All of lore.kernel.org
 help / color / mirror / Atom feed
* [PATCH v2 0/2] Xen: Fix Xen hypervisor panic during dumping timer info on huge machine.
@ 2016-10-12  7:58 Lan Tianyu
  2016-10-12  7:58 ` [PATCH v2 1/2] Xen/Keyhandler: Rework process of nonirq keyhandler Lan Tianyu
  2016-10-12  7:58 ` [PATCH v2 2/2] Xen/timer: Process softirq during dumping timer info Lan Tianyu
  0 siblings, 2 replies; 9+ messages in thread
From: Lan Tianyu @ 2016-10-12  7:58 UTC (permalink / raw)
  To: xen-devel, xen-devel
  Cc: Lan Tianyu, sstabellini, wei.liu2, George.Dunlap, andrew.cooper3,
	ian.jackson, jbeulich

This patchset is to fix triggering NMI watchdog during dump timer info
on the huge machine with a mount of physical cpus. Detail please see
change log of Patch 1.

Previous discussion:
https://patchwork.kernel.org/patch/9328449/

Change since V1:
        Add "async" param for handle_keypress() to identify
whether run nonirq keyhandler in tasklet or not. This is to
avoid processing debugkey sysctl asynchronously.


Lan Tianyu (2):
  Xen/Keyhandler: Rework process of nonirq keyhandler
  Xen/timer: Process softirq during dumping timer info

 xen/common/keyhandler.c      |    8 +++++---
 xen/common/sysctl.c          |    2 +-
 xen/common/timer.c           |    1 +
 xen/drivers/char/console.c   |    2 +-
 xen/include/xen/keyhandler.h |    4 +++-
 5 files changed, 11 insertions(+), 6 deletions(-)

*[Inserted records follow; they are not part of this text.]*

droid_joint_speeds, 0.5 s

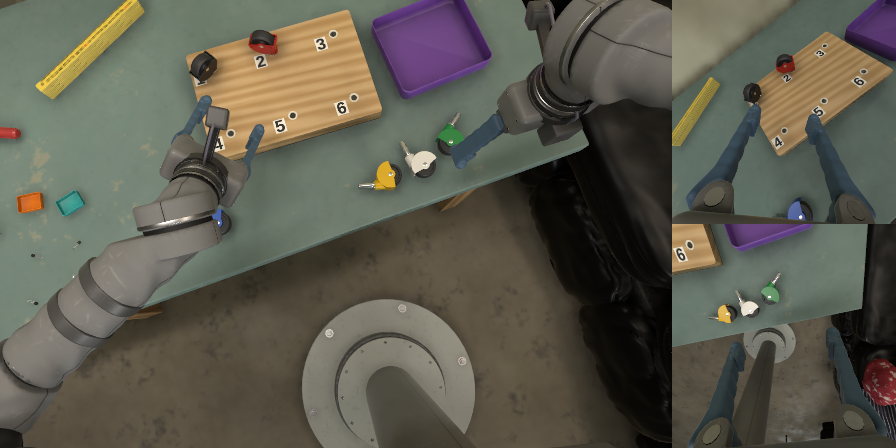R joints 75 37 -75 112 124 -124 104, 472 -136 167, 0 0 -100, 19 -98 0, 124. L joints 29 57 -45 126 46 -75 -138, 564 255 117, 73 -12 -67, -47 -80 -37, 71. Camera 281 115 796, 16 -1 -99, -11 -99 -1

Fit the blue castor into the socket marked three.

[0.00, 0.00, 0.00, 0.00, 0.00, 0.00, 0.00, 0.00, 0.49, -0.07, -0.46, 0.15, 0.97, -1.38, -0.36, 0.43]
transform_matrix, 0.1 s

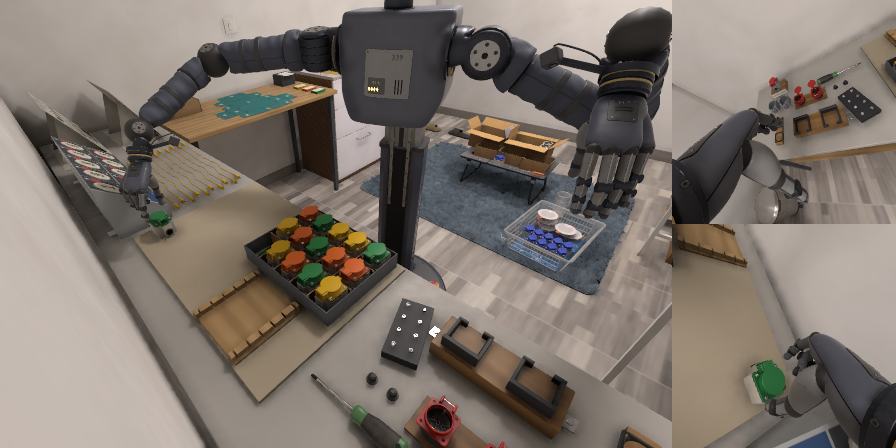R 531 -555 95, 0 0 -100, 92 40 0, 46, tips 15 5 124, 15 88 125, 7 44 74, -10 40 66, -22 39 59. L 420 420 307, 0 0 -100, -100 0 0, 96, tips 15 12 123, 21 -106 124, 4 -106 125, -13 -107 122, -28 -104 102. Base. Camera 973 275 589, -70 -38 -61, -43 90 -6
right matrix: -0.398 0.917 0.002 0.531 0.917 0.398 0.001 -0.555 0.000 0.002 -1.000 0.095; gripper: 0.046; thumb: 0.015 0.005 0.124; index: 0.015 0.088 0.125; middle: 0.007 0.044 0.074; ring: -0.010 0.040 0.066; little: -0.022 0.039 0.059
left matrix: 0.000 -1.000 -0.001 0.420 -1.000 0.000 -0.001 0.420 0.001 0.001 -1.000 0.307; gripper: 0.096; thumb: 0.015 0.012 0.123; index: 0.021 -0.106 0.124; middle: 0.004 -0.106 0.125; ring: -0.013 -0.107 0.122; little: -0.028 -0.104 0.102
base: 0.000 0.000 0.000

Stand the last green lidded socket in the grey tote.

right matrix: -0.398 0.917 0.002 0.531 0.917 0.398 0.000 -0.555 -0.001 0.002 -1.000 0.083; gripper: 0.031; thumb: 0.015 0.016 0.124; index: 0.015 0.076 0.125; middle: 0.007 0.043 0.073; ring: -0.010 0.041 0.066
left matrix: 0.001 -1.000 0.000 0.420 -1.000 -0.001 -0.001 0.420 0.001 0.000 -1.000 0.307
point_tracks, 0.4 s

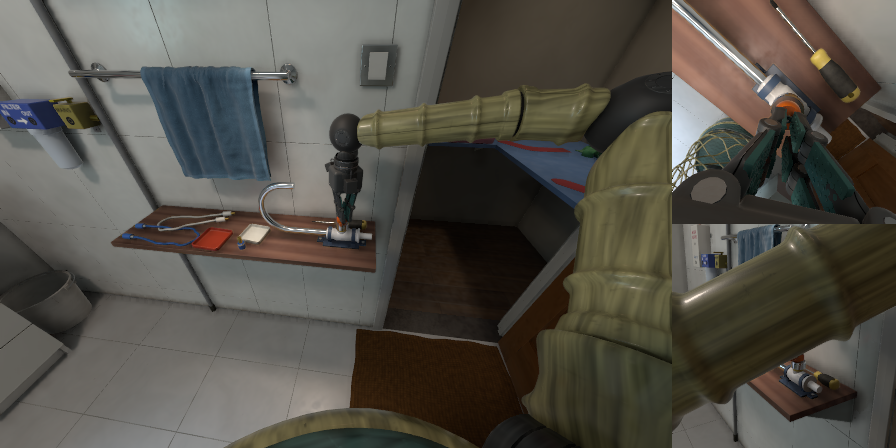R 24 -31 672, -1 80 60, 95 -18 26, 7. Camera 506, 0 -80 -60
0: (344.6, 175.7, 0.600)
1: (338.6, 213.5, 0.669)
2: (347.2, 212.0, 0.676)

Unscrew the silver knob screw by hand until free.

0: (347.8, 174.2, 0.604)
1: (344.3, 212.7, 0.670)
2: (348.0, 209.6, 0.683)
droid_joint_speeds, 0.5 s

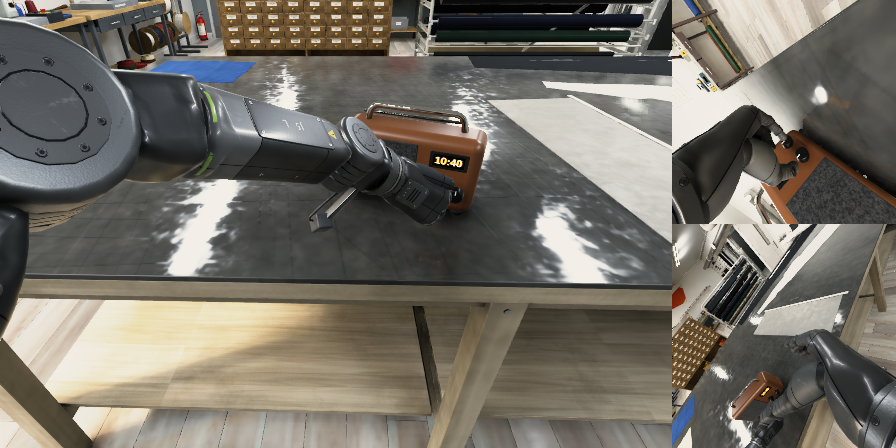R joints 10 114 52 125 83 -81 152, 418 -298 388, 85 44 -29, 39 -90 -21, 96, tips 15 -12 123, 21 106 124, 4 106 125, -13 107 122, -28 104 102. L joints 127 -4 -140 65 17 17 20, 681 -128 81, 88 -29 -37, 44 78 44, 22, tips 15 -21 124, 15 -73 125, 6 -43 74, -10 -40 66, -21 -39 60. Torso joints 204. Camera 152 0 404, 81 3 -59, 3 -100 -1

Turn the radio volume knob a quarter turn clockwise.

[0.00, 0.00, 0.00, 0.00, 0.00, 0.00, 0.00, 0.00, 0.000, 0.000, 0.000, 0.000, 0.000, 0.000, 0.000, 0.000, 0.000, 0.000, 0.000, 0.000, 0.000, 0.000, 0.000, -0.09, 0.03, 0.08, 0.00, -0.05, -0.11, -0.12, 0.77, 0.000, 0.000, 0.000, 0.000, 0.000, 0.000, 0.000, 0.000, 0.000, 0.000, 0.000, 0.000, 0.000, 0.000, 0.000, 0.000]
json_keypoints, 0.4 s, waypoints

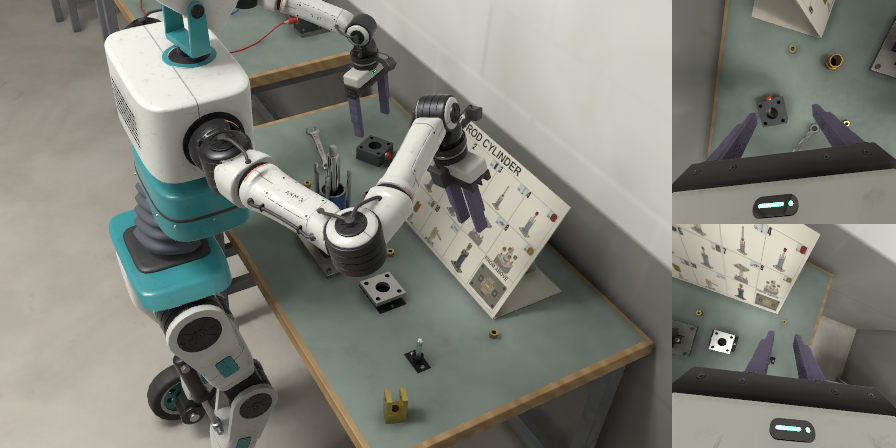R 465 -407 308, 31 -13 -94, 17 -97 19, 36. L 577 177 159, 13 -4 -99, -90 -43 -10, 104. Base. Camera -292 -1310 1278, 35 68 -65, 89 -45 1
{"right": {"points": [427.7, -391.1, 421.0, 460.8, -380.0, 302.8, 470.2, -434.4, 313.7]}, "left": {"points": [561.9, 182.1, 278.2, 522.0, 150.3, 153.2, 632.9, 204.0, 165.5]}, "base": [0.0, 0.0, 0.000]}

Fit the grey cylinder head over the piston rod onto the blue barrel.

_______________________________________________
Xen-devel mailing list
Xen-devel@lists.xen.org
https://lists.xen.org/xen-devel

^ permalink raw reply	[flat|nested] 9+ messages in thread

* [PATCH v2 1/2] Xen/Keyhandler: Rework process of nonirq keyhandler
  2016-10-12  7:58 [PATCH v2 0/2] Xen: Fix Xen hypervisor panic during dumping timer info on huge machine Lan Tianyu
@ 2016-10-12  7:58 ` Lan Tianyu
  2016-10-12 13:19   ` Jan Beulich
  2016-10-12  7:58 ` [PATCH v2 2/2] Xen/timer: Process softirq during dumping timer info Lan Tianyu
  1 sibling, 1 reply; 9+ messages in thread
From: Lan Tianyu @ 2016-10-12  7:58 UTC (permalink / raw)
  To: xen-devel, xen-devel
  Cc: Lan Tianyu, sstabellini, wei.liu2, George.Dunlap, andrew.cooper3,
	ian.jackson, jbeulich


Keyhandler may run for a long time in serial port driver's
timer handler on the large machine with a lot of physical
cpus(e,g dump_timerq()) when serial port driver works in
the poll mode(via the exception mechanism).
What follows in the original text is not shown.